The U.S. Supreme Court declined to take up a new gun-rights case, turning away an appeal from a man barred from owning a firearm because of a misdemeanor assault conviction 45 years ago.

The appeal by Jefferson Wayne Schrader contended that the ban violated the Constitution’s Second Amendment, which protects the right to bear arms.

The justices have repeatedly turned away gun-rights appeals in the last three years. The court hasn’t considered a Second Amendment case since 2010, when it said people have a right to have a handgun in the home for self-defense purposes.

Schrader was convicted of misdemeanor assault and battery after getting into a fistfight with a gang member in Annapolis, Maryland, in 1968. He received a $100 fine and no jail time.

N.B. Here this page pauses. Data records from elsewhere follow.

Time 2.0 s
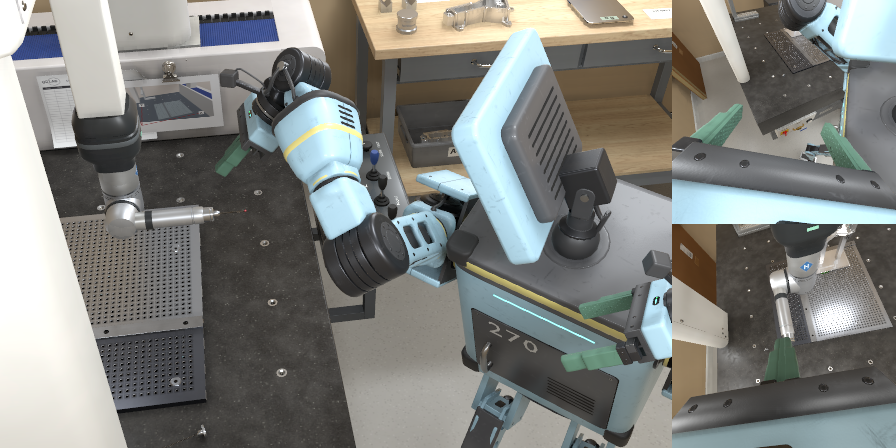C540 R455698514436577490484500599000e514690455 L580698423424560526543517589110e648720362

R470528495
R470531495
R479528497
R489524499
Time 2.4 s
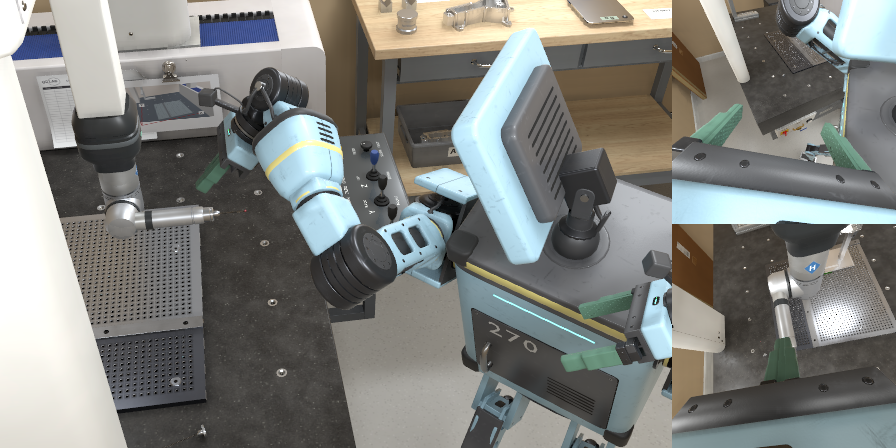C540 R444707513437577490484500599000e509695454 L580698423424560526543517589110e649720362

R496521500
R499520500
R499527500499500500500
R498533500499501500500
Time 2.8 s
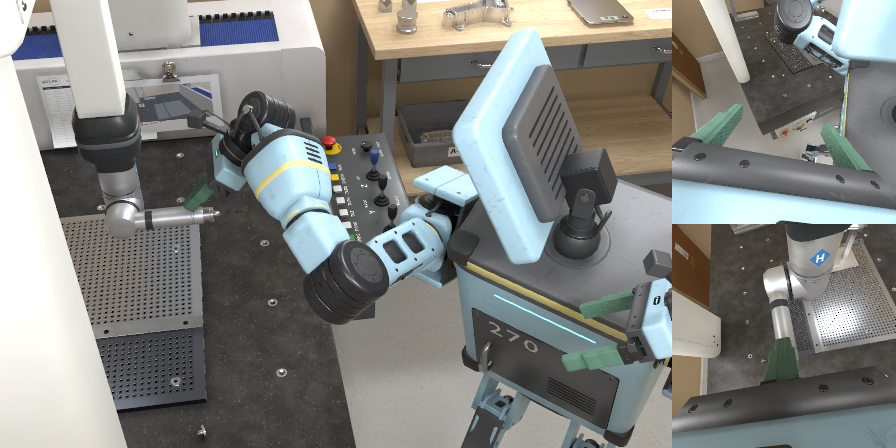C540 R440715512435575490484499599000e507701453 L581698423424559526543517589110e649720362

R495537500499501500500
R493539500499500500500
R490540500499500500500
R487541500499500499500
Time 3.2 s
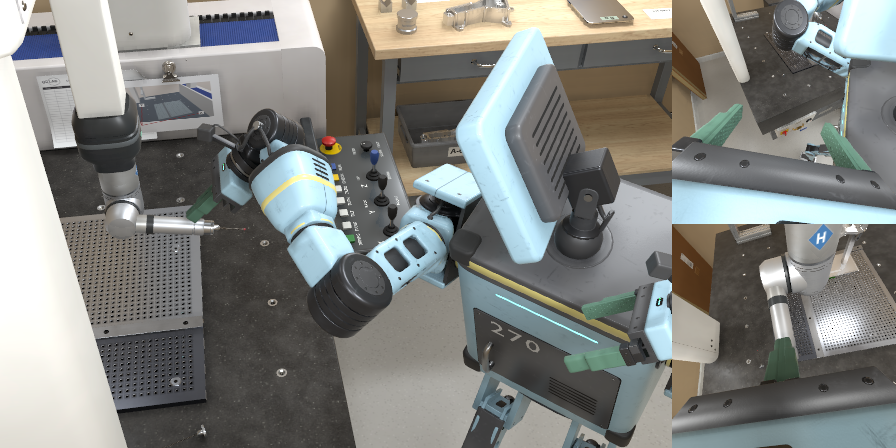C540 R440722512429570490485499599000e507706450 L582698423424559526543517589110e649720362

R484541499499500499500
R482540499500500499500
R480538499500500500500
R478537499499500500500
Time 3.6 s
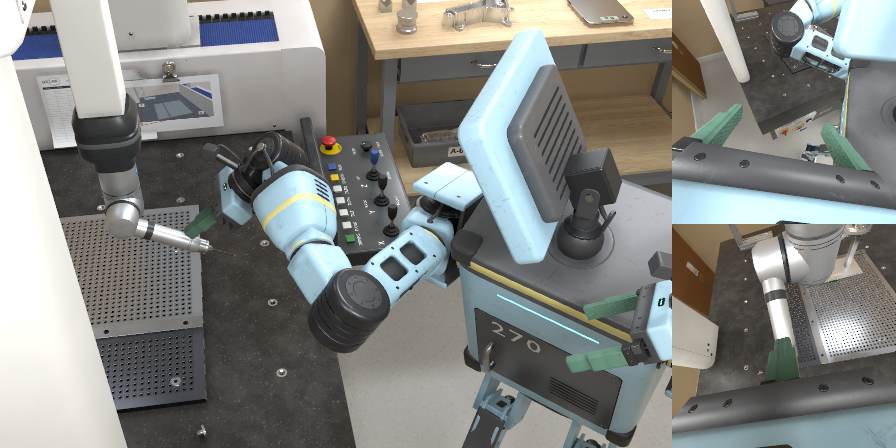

Since then, he says, he served in Vietnam, received an honorable discharge from the Navy and has had no meaningful encounters with law enforcement in the last 45 years.

Schrader sued after he failed federal background checks while trying to acquire a shotgun and a handgun in 2008. The Bellevue, Washington-based Second Amendment Foundation joined Schrader in pressing the suit.

Federal law bars firearms possession by people convicted of a crime punishable by more than a year in prison, or more than two years if the crime is a misdemeanor.

A federal appeals court in Washington unanimously said that provision applied to Schrader because Maryland law doesn’t specify a maximum penalty for assault.

The three-judge panel said the firearm ban didn’t violate the Second Amendment, even though Schrader “may well” present no risk.

“Congress is not limited to case-by-case exclusions of persons who have been shown to be untrustworthy with weapons,” Judge David Tatel wrote for the panel.

The Supreme Court ruled in 2008 that the Constitution protects individual gun rights. The majority said that nothing in the ruling “should be taken to cast doubt on longstanding prohibitions on the possession of firearms by felons.”

The case is Schrader v. Holder, 12-1443.